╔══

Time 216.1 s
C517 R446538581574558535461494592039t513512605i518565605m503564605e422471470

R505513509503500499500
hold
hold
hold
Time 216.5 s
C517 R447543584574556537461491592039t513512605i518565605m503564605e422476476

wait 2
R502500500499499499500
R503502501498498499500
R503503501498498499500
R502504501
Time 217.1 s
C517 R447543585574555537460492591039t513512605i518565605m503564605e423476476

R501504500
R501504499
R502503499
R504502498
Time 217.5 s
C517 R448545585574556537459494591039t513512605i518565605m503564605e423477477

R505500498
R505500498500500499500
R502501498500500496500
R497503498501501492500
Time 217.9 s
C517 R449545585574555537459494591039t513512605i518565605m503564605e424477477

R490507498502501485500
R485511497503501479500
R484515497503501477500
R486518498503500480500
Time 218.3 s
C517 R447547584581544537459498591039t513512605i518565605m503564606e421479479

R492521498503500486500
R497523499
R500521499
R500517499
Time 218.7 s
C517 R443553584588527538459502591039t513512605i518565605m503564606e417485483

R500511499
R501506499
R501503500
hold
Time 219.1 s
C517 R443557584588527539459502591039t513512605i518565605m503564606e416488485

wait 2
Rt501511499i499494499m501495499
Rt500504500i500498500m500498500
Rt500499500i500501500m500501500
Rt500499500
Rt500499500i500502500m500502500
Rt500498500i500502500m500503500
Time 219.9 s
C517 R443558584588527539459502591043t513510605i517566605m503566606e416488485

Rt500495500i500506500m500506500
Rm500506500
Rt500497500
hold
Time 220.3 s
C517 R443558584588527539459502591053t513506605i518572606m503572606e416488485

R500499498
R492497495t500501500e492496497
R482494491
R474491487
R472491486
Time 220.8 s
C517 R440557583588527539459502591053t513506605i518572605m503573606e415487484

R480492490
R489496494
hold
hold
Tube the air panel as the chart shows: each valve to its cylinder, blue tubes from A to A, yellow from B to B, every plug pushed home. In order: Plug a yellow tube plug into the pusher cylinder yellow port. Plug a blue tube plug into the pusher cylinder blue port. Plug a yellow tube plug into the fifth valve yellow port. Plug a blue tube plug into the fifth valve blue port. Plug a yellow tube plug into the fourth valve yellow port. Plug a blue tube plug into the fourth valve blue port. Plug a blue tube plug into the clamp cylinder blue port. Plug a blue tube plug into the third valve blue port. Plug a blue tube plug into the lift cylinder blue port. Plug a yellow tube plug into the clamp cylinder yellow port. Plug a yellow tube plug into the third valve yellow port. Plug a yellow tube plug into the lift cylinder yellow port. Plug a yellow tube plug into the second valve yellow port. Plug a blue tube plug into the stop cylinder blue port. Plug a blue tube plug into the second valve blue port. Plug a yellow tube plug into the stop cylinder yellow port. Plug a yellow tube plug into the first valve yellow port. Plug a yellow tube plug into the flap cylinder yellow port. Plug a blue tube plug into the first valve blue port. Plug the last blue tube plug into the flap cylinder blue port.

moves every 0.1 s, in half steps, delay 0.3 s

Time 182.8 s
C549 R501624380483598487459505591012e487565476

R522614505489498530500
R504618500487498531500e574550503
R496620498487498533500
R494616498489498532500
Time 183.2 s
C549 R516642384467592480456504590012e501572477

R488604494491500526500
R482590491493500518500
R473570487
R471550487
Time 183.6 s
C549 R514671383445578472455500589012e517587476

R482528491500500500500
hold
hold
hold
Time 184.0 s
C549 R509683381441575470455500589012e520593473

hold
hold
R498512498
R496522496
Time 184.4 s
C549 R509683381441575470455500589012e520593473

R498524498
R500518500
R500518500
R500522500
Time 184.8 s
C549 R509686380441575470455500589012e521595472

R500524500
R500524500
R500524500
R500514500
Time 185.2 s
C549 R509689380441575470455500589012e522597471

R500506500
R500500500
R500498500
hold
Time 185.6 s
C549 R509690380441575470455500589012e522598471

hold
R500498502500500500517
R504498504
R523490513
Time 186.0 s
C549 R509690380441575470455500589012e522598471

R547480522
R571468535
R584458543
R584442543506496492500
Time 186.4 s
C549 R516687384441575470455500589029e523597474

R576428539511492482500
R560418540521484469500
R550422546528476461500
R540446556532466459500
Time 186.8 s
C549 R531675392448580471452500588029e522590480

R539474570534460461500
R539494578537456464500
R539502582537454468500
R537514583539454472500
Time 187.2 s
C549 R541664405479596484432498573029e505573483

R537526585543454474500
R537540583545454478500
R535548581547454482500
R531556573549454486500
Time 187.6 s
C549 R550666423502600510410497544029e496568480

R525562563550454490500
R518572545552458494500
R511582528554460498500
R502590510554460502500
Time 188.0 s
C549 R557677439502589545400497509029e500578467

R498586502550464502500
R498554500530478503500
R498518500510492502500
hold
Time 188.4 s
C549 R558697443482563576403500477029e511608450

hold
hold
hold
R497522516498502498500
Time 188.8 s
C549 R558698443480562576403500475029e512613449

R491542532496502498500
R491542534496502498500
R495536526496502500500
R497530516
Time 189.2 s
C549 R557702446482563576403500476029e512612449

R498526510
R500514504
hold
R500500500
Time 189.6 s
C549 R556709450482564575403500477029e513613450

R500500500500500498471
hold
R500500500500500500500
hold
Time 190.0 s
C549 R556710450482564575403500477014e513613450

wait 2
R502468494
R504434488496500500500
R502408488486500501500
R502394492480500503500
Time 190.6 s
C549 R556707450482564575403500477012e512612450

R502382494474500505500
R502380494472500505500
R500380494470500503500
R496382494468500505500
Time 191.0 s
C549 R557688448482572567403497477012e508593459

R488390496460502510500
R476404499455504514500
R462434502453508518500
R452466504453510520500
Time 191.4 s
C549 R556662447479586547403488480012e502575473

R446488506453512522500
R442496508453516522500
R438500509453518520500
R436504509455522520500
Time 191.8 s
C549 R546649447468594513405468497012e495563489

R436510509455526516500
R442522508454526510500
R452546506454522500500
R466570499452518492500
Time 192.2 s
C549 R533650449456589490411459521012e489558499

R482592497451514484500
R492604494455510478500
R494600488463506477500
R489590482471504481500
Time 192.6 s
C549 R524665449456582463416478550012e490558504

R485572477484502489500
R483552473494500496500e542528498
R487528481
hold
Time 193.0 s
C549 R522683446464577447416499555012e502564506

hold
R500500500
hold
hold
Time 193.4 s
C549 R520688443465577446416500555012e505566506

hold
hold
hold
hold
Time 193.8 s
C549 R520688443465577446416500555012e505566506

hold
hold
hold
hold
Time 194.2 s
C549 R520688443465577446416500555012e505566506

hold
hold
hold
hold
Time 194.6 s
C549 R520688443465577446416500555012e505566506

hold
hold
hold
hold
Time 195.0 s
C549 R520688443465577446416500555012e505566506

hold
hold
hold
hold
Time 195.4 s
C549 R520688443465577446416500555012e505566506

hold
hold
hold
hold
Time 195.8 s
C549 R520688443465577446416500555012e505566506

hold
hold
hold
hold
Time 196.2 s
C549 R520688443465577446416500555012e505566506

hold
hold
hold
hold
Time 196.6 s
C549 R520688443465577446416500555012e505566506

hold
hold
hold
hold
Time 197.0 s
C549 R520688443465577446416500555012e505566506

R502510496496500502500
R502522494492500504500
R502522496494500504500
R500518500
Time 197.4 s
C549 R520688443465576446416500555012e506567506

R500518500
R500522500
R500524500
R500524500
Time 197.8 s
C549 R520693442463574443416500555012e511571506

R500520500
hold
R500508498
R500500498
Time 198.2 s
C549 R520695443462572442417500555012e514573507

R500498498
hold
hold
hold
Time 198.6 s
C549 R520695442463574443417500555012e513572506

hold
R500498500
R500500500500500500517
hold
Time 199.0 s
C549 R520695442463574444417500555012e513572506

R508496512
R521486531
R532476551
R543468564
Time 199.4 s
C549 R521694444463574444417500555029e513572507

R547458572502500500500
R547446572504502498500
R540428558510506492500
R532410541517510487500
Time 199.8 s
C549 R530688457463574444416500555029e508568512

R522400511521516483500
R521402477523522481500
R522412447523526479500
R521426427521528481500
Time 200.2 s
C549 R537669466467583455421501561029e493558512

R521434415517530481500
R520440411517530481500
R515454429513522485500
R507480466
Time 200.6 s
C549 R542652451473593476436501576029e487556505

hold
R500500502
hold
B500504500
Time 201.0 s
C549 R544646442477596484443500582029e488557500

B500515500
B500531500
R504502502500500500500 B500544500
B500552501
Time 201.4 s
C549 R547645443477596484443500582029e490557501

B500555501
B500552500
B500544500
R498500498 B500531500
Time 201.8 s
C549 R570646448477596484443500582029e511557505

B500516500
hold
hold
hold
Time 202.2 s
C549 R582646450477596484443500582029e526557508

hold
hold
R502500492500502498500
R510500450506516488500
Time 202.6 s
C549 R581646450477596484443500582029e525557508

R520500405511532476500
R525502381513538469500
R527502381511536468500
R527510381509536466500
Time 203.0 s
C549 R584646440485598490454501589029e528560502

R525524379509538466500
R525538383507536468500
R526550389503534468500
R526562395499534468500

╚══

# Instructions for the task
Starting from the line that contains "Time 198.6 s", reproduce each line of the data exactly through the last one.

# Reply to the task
Time 198.6 s
C549 R520695442463574443417500555012e513572506

hold
R500498500
R500500500500500500517
hold
Time 199.0 s
C549 R520695442463574444417500555012e513572506

R508496512
R521486531
R532476551
R543468564
Time 199.4 s
C549 R521694444463574444417500555029e513572507

R547458572502500500500
R547446572504502498500
R540428558510506492500
R532410541517510487500
Time 199.8 s
C549 R530688457463574444416500555029e508568512

R522400511521516483500
R521402477523522481500
R522412447523526479500
R521426427521528481500
Time 200.2 s
C549 R537669466467583455421501561029e493558512

R521434415517530481500
R520440411517530481500
R515454429513522485500
R507480466
Time 200.6 s
C549 R542652451473593476436501576029e487556505

hold
R500500502
hold
B500504500
Time 201.0 s
C549 R544646442477596484443500582029e488557500

B500515500
B500531500
R504502502500500500500 B500544500
B500552501
Time 201.4 s
C549 R547645443477596484443500582029e490557501

B500555501
B500552500
B500544500
R498500498 B500531500
Time 201.8 s
C549 R570646448477596484443500582029e511557505

B500516500
hold
hold
hold
Time 202.2 s
C549 R582646450477596484443500582029e526557508

hold
hold
R502500492500502498500
R510500450506516488500
Time 202.6 s
C549 R581646450477596484443500582029e525557508

R520500405511532476500
R525502381513538469500
R527502381511536468500
R527510381509536466500
Time 203.0 s
C549 R584646440485598490454501589029e528560502

R525524379509538466500
R525538383507536468500
R526550389503534468500
R526562395499534468500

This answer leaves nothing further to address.